Juanita Coulson has distinguished herself in many areas of SF Fandom, from fanzines to filk. She won the Best Fanzine Hugo for Yandro, which she published along with her husband, Buck, in 1965, with nominations for a 10-year run from 1958-1967. In filk circles, she has been a frequent nominee the Pegasus Award in just about every category. She has been filking since the 1950s, when she set several Heinlein lyrics to music and began writing original pieces. She has worked hard to introduce new fans to filk circles, and is recognized as a Den Mother and Ohio Valley Filk Festival Grandmistress. In 1996, she was inducted into the Filk Hall of Fame.
Toni Weisskopf is the publisher of Baen Books, and was the first winner of the Triple Crown of Southern Fandom’s awards the Rebel, the Phoenix, and the Rubble. She is notable as the editor of such SF anthologies as Cosmic Stories: Adventures in Sol System and Transhuman (with Mark L. Van Name) as well as the mammoth 1997 Southern Fandom Confederation Handbook. Recently, she edited her late husband, Hank Reinhardt’s The Book of Swords.

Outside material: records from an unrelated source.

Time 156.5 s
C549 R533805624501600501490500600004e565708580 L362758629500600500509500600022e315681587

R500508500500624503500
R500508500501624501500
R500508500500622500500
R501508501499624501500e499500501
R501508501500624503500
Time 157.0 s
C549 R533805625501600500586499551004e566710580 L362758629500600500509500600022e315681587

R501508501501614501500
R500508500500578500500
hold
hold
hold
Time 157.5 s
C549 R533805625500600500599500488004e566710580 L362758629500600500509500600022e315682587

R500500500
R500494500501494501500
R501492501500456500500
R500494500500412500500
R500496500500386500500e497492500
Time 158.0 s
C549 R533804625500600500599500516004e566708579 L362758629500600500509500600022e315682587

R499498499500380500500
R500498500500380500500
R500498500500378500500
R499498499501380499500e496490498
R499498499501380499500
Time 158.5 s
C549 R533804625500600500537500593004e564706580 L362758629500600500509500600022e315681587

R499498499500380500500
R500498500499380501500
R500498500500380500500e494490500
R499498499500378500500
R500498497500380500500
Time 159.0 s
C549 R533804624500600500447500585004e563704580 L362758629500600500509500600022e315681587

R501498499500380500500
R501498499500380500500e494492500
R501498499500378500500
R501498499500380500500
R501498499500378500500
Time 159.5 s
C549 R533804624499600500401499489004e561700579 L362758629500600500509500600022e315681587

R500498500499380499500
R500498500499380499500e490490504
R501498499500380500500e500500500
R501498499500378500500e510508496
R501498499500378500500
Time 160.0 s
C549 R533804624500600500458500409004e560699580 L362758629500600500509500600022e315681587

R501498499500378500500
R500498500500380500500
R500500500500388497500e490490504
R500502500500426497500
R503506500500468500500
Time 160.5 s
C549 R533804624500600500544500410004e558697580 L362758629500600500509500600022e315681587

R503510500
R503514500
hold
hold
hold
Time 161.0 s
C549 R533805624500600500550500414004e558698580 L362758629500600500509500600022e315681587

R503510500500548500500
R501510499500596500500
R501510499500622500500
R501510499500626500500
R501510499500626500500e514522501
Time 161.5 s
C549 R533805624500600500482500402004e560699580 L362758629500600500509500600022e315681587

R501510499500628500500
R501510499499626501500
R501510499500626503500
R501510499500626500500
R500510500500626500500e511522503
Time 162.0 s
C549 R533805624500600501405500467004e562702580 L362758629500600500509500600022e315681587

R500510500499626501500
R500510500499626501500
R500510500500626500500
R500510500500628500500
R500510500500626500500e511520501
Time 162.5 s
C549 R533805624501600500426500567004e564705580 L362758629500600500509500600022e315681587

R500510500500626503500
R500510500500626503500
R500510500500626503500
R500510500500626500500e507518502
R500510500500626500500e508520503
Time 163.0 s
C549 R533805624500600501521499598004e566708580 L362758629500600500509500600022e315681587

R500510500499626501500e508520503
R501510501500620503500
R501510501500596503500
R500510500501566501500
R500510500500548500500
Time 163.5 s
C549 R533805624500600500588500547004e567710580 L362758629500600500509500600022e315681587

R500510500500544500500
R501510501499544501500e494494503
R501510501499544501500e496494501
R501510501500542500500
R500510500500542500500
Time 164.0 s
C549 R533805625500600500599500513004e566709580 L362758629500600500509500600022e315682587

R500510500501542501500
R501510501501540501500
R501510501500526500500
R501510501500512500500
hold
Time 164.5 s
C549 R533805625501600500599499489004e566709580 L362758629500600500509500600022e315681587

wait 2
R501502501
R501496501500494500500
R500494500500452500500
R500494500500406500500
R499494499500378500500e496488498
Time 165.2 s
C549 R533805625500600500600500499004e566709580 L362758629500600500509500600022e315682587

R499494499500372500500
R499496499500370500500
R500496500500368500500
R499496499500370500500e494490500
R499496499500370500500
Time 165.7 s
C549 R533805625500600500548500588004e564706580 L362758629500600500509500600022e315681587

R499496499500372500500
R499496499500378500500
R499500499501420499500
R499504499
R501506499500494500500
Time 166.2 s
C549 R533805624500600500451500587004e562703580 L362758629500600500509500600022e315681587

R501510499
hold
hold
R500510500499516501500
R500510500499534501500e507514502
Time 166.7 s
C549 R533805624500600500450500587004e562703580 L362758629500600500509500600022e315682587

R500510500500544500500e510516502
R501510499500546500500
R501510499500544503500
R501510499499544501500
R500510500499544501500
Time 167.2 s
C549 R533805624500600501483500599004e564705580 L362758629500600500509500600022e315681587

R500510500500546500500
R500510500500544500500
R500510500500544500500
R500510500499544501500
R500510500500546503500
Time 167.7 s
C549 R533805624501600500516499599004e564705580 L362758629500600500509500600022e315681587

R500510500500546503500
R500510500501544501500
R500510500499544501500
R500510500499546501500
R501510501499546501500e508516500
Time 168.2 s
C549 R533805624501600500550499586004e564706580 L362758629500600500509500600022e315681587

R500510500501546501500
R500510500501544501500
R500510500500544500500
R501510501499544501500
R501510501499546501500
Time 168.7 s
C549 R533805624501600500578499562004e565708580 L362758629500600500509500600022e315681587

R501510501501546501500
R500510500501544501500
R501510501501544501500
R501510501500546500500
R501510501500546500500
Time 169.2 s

Renovation (WorldCon 2011) Guest of Honor bios:
Tim Powers is a leading speculative novelist, whose books include The Drawing of the Dark (Del Rey, 1979), The Anubis Gates (Ace, 1983, winner of the Philip K. Dick Memorial Award and the Prix Apollo), Dinner at Deviant’s Palace (Ace, 1985, winner of the Philip K. Dick Memorial Award), On Stranger Tides (Ace, 1987), The Stress of Her Regard (Ace, 1989, winner of the Mythopoeic Award), Last Call (Morrow, 1992, winner of the World Fantasy Award), and Declare (Morrow, 2001, winner of the World Fantasy Award). Tim has frequently taught at the Clarion science fiction writer’s workshop.
Ellen Asher was the editor of the Science Fiction Book Club for thirty-four years and three months, thereby fulfilling her life’s ambition of beating John W. Campbell’s record as the person with the longest tenure in the same science fiction job. Ellen is a winner of the New England Science Fiction Association’s Edward E. Smith Memorial Award for Imaginative Fiction (the Skylark) and in 2007 received a World Fantasy Award in the category Special Award: Professional.
A native of Peru, Boris Vallejo has created a great volume of work for the Fantasy field, having worked for virtually every major publishing house with a science fiction/fantasy line. Boris has also illustrated for album covers, video box art, and motion picture advertising. His mastery of oil painting is immediately and abundantly clear to anyone who looks at his work, and his classic sense is as much an homage to the old masters as it is to anyone contemporaneously working in the Fantasy genre.
Charles N. Brown was Publisher & Editor-in-Chief of 29-time Hugo-winner Locus magazine, which he founded in 1968. Charles had been involved in the science fiction field since the late 1940s. He was the original book reviewer for Asimov’s, edited several SF anthologies, and wrote for numerous magazines and newspapers. Charles died unexpectedly on 12 July 2009, while flying home from Readercon. To acknowledge Charles’ lasting impact on our field, he remains a Renovation Guest of Honor.
You mention that the late Charles N. Brown will be a guest of honor at Reno in 2011. Wouldn’t that be *ghost* of honor?